Now, marigolds to us mean hot weather, discomfort, parting, and death. That smell in our nostrils, and Adam’s servant in waiting, we naturally fell back more and more on the old slang, recalling at each glass those who had gone before.

[Line 18] Each in his strait wood-scantled office pent: pent up in his coffin rather than his former office. [A.W.]

[Lines 27-28] the mallie steals the slab / For currie-grinder and for goats the grass: As Durand (p. 6) notes, the ‘mallie’, the cemetery gardener, steals the gravestones and the very grass around the graves for his private use.

[Line 31] Sheristadar: the Clerk of the Court, who reads out depositions, etc. ( Durand, p. 6).

[Stanza VII] Stanza VII displays subtle formal devices and elaborations in rhythm:

  • Lines 29-30 consist of four parallel half lines: the absence of verbs, the omission of linking participles, and a mostly monosyllabic texture, enhance the quick advancement of these lines; the alliteration of /b/ sounds (l. 29) evokes explosive actions (as with bullets); the alliteration of /f/ and /s/ sounds (ll. 29-30) conjures up in-/expiration (as with breaths and winds), while that of /t/ and /d/ sounds (ll. 29-30) breaks the flowing of the line fragmenting it;
  • this progression is then suddenly suspended by the end-line dash in l. 30;
  • the following line features a slowdown, inasmuch as the mostly polysyllabic: ‘The droning of the fat Sheristadar’ (l. 31) flows into the subsequent ‘Ceases’ (l. 32):
  • finally, a monosyllabic pattern and a simplified syntax, in ‘the punkah stops, and falls the night’ (l. 32), once more characterize the rhythm of the poem.

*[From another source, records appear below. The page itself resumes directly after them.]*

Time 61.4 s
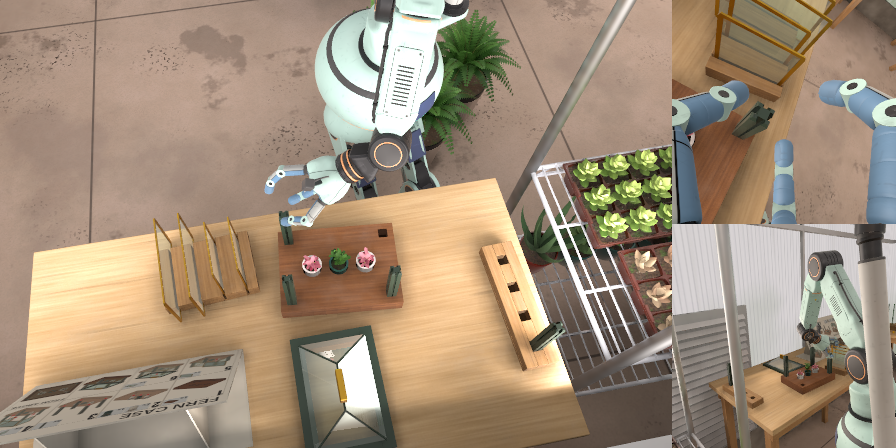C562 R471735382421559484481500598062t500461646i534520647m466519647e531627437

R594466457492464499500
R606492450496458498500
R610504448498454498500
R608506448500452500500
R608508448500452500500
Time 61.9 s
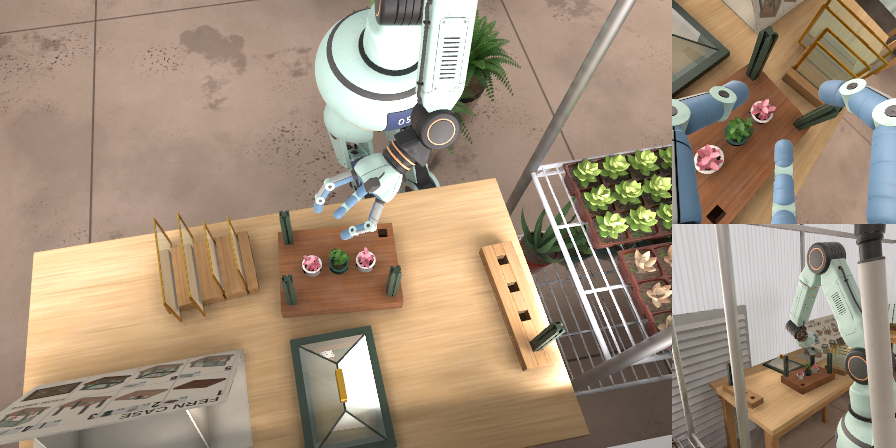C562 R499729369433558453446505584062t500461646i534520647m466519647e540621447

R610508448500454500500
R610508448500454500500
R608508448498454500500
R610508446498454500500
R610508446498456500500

This rhetorical and rhythmic alternation accompanies the progression of the stanza: death’s suddenness and disruptive quality (ll. 29-30) first; then the silence and stillness that death slowly infuses (ll. 31-32).

[Stanza VIII] The last quatrain, while completing the previous run-on line with: ‘For You or Me’ (l. 33), reaffirms the down-to-earth professional focus of the poem:

‘Do those who live decline
The step that offers, or their work resign ?’ (ll. 33-34)

[Line 35] Today’s “Most Indispensables” / Five hundred men can take your place or mine: This final sardonic statement: ‘Trust me … / Five hundred men can take your place or mine’ (ll. 35-36) gives a crushing answer to the question posed by the heading.